僕の恋人は僕が嫌い

椎名

堂本孝人は注目する。


 埃が窓枠に残ったままの煤けた窓から、少しだけ日の光が射すような、そんな陰気な廊下の真ん中で、『そいつ』とすれ違った。
 相変わらず『あいつ』の周りは人が絶えない。うるさい笑い声と、話し声と、『そいつ』の控え目に押し殺した苦笑が聞こえるだけ。

 綺麗な笑い方をする。彼━━霧島遠矢に一瞬だけ視線を寄越した堂本孝人は、ぼんやりと頭のすみっこで呟いた。三歩歩けばもう忘れているような、そんな至極どうでもいい呟きだった。

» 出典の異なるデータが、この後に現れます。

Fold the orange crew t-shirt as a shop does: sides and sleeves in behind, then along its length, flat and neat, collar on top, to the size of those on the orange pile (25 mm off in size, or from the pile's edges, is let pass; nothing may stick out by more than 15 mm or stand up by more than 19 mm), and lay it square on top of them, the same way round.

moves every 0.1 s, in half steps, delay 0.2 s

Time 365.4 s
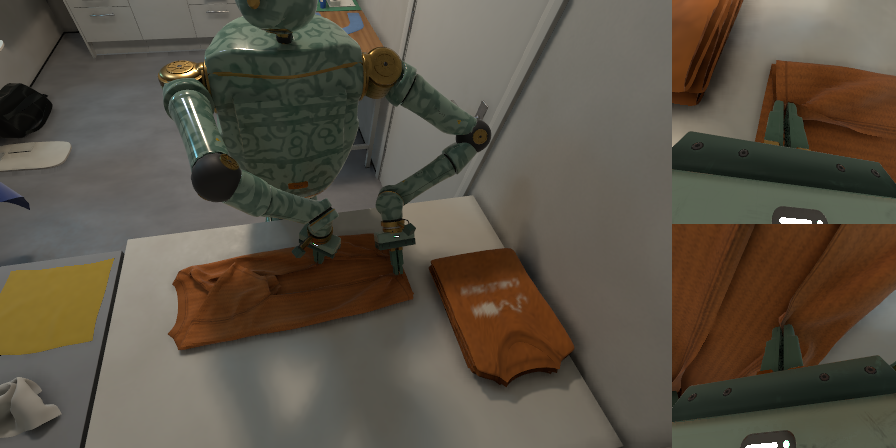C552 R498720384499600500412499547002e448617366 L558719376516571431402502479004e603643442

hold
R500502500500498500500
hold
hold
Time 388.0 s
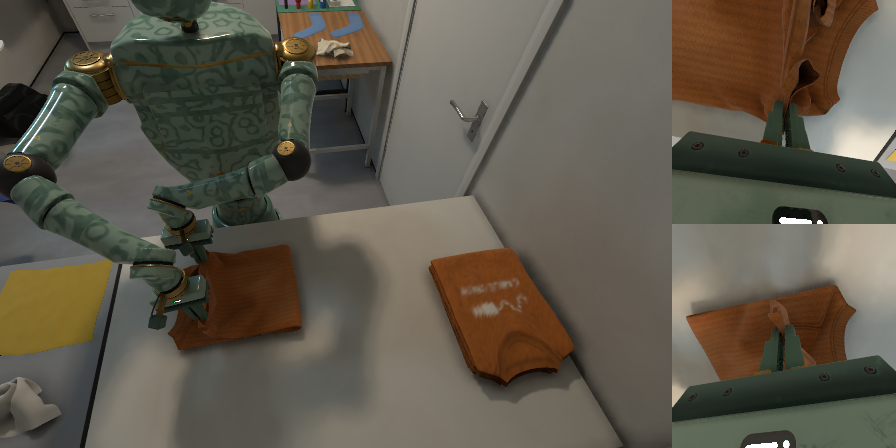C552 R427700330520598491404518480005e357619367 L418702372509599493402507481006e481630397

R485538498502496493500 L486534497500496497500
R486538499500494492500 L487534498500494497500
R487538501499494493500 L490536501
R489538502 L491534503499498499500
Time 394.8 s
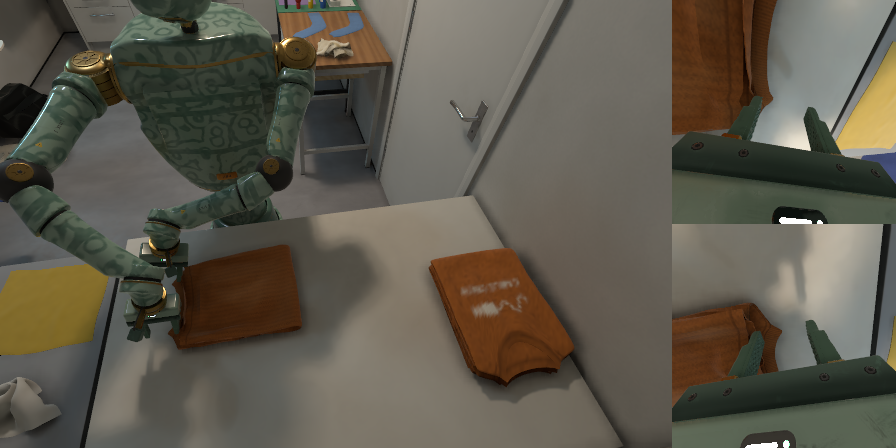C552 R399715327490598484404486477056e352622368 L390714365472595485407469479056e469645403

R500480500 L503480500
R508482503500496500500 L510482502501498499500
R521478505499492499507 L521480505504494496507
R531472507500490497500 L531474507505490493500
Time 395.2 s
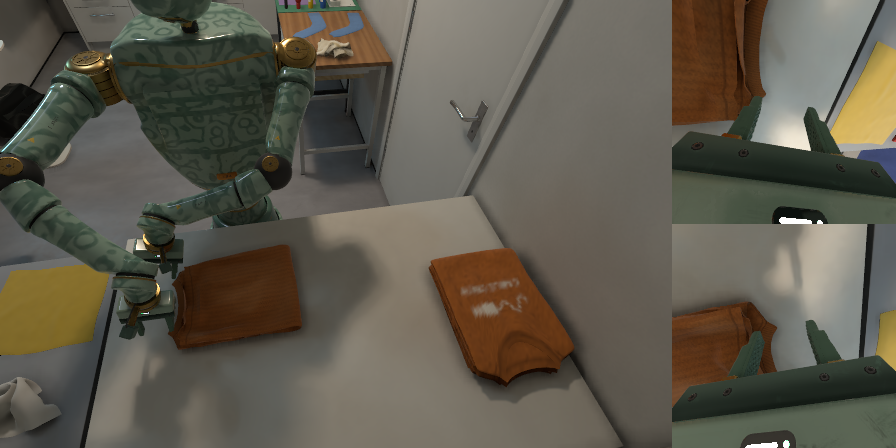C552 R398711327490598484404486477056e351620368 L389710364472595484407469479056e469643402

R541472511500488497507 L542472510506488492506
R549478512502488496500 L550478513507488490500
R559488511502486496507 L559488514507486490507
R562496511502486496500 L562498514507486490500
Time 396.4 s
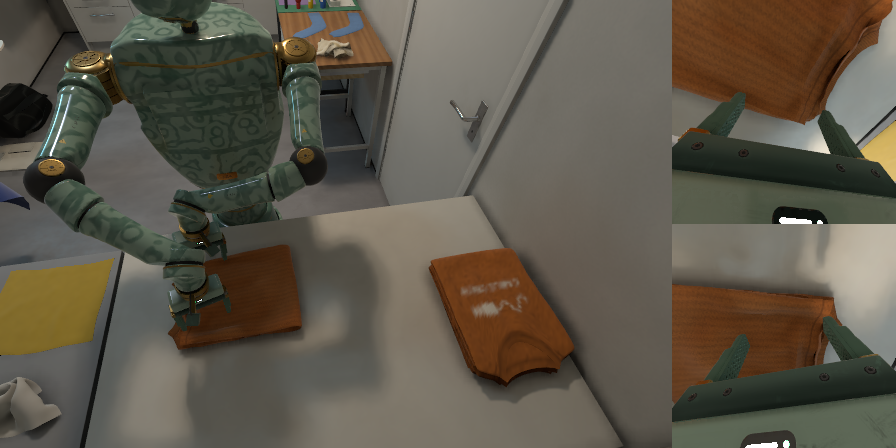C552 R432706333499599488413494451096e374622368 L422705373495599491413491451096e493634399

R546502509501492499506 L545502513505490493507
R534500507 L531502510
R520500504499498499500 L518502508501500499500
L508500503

 堂本孝人から見た霧島遠矢は、『人気者の優等生』だ。誰とでも分け隔てなく穏やかに対応し、その場の空気を的確に読んで最善の選択が出来る理性の塊。差別と自身の感情を切り捨てた完璧な人格者。場の調整者。平穏の象徴。彼が現れれば、どんな荒場も丸く収まり見事な手捌きで解決へと導かれるし、思春期の不安定な少年少女の心の叫びすらも凪いだ草原の如く受け止める彼は、迷える人々の心の拠り所になっている。彼専用の相談ラインすら存在するくらいだ。
 当然、後輩・同級生からの信頼は厚く、先輩にすらも甘えられ、教師には生徒があるべき姿の模範として一目置かれている。ここまで人間として出来上がった我が校自慢の名物生徒を、知らない在校生はいないだろう。━━そう、同じクラスでありながら大した接点も持たない堂本孝人は他人事のように思った。

 霧島遠矢の周りには人の影と笑い声が絶えない。それは、彼が生徒会長を務める生徒会の仲間であったり、部活の先輩後輩であったり、クラスメイトであったり、はたまた、他クラスや他学年であったり、様々だ。毎日顔の違う客人が訪れる。けれど、共通して言えるのは、皆笑顔であること。彼へひどい顔をして泣き付きに行った者も、最後には晴れやかな笑顔で礼を述べて去っていく。同じ教室を共有するだけあって、孝人は何度もそういった場面に遭遇してきた。
 だからこそ思う。━━お綺麗すぎて、自分には合わない、と。
 彼の腹が実は黒いだとか、そんなことを疑っている訳ではない。ただ、あまりに人間味がなさすぎるそれは、舞台の上の張りぼての役者観賞としては見応えがあっても、現実で眺めるとなるとどうにも気味悪く感じてしまうのだ。

 人は競う生き物だ。否、それは動物としての本能なのかもしれない。妬みなのか、単なる嫌悪なのかは判別付かないが、あまりに出来すぎている彼を快く思わなかった人間がいなかった訳でもない。しかし、胡散臭いと真っ向から否定したある生徒に、彼はそれはそれは明朗に笑って見せた。ある種、剽軽とも言える中身のないへんにゃりとした笑みだった。そして、
「俺もそう思うよ。でも、中身は意外とそんな大したものでもないから買い被らないでよ。努力ですよ。ど、りょ、く。あ、なんなら今からカラオケでも行って親交深めてみる? 俺がどれだけテキトーな人間かわかるよ?」なんて肩を組んで豪快に誘って見せたのだ。これには、敵意剥き出しだったその生徒も、霧島遠矢を庇おうと身を乗り出しかけていた彼の取り巻きたちも、狐に化かされたように間抜け面を晒して静止するしかなかった。そして、あっさりと毒気を削がれてしまったのか、無謀にも霧島遠矢を断罪しようと名乗りを上げた勇者は、今ではすっかり霧島遠矢の友人その一と化している。

 霧島遠矢は、完璧でいながら反感を買わない程度に崩れた、非常に人好きのする人物だったのだ。素晴らしいと崇拝し距離を置くには、あまりにも近すぎた。親しみやすさが尋常じゃなかった。それも、彼の才能の一つなのだと言わんばかりに。
 それでも、関わらない人間からすればどうでもいい。どうでもよかった。

 ━━彼が、誰もいない教室で能面のように空を眺めている姿を見るまでは。